蒯良闻言也是看着远处朱卫军队的变化,观察着其中一些不寻常的方面,忽然他心头一动,向刘表开口道,“明公,此番朱卫之军确实有些古怪,明公且看,朱卫前军打出的旗号是神箭营太史慈,可后面便在修筑营寨了,可这神箭营也不像是朱卫之军的先锋啊!至于再远处,虽然看似尘土飞扬,有大军运动之像,然则缺少兵煞之气,虽有旗幡舞动,实则杂乱不堪,绝不像是朱卫之精锐兵卒行军之像,明公,莫非朱卫大军主力不在这处!”
“吾也有此意,不过,此番莫不又是朱卫之计,子柔,若是朱卫大军主力不在这边,那会去哪里,难道是柳子关这边,可若是如此,只怕也不能轻易攻到襄阳城北吧!那朱卫大军,还会去哪里呢?莫非又是诱吾大军出城的计谋?”
刘表也感觉到了同样的问题,可是他心头却怕是朱卫故意的计策,他算是被朱卫的诡计有些吓到了。
蒯良在一旁微微思量了一番,摇头道,“那朱卫绝不会攻柳子关,那样既要绕路,亦是得不到什么益处,至于诱敌之计,想来如今吾军这边也是不会轻易出城反击的!这样的话,难道朱卫是去调兵打江陵,又或者去打新野、宛城文聘、张绣了,是想先攻取这些吾军聚兵之地,再来总攻襄阳?哎呀,不好,明公,朱卫或许是去打樊城了!可是,朱卫即便是打下樊城,也不过是断了襄阳一处臂援,却也无关大雅啊!”

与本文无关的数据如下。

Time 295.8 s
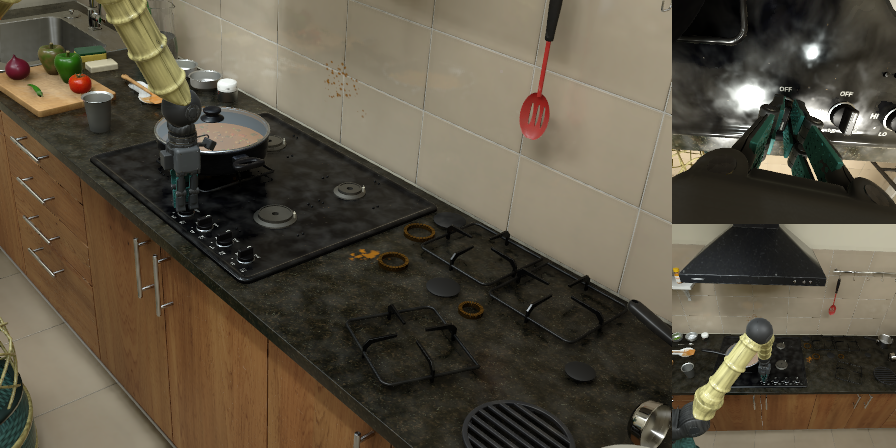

显然蒯良对于朱卫这边的军队实力还是有些不熟悉,虽然他有几分猜到朱卫这边可能的动作,但他却不明白朱卫打下樊城的意义。
“打樊城?嗯,倒也有可能,樊城少有守势,若是那朱卫调兵强攻,只怕确实不能抵挡,咦……,不好,听闻那朱卫此前攻打吴郡钱塘,攻打江夏西陵之时,皆是用什么掌心雷术破开了水门而入,莫非朱卫是想攻吾襄阳之城北水门?”
刘表一开始倒也不觉得丢失樊城会如何的,正如朱卫、王语嫣之前商议的那样,樊城没什么可收的地利优势,刘表也有打算,在樊城这边可守便守,不能便退回襄阳城就是了。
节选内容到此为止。